Your first session will be different from future visits. The initial visit is more of a "getting to know you" session and will help your therapist get an idea of how to proceed with your treatment.
Therapy may not help you immediately. Over time, though, it can help you develop more coping skills, stronger relationships, and a better sense of yourself.
Getting The Most Out Of Therapy
Therapy likely will work best if there is a partnership between you and the therapist.
Don't just sit there! Take an active part in your sessions.
You can strengthen your therapy in many ways.
Tell your provider your goals for treatment. Think about whether there are certain behaviors or issues you care about most.

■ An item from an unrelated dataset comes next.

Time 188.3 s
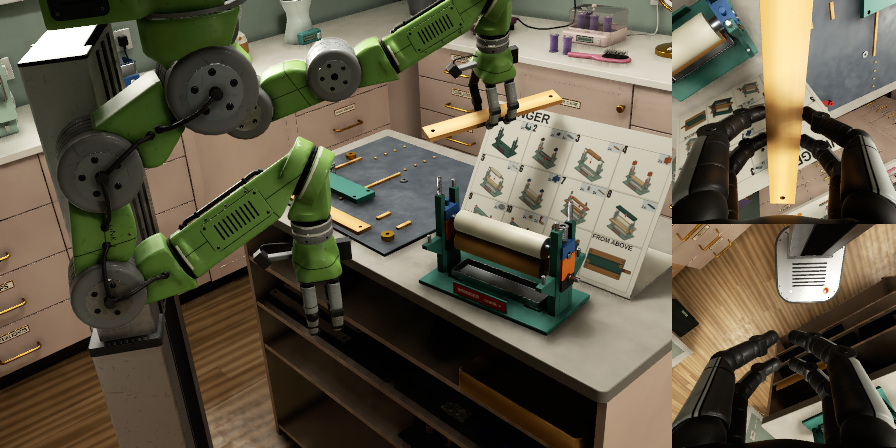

Keep an open mind. Be willing to consider new ways of behaving and thinking that might improve the quality of your life. We all resist change, so don't be surprised if you are tempted to quit right before some real changes happen.
Be open and honest. Your therapist can't really help you if you don't share the whole picture. Don't say you're fine if you're not.
Take your therapy home. You might consider keeping a journal or other ways to focus on what you've been discussing in therapy. Think about ways to use ideas from therapy in your daily life.
If the problems in your life are stopping you from functioning well or feeling good, professional help can make a big difference. And if you're having trouble, know that you are not alone: One in four adults in this country have a mental health problem in any given year.
Of course, you don't have to be in crisis to seek help. Why wait until you're really suffering? Even if you're not sure that you'd benefit from help, it can't hurt to explore the possibility.
Most people who seek help feel better. For example, more than 80% of people treated for depression improve. Treatment for panic disorders has up to a 90% success rate.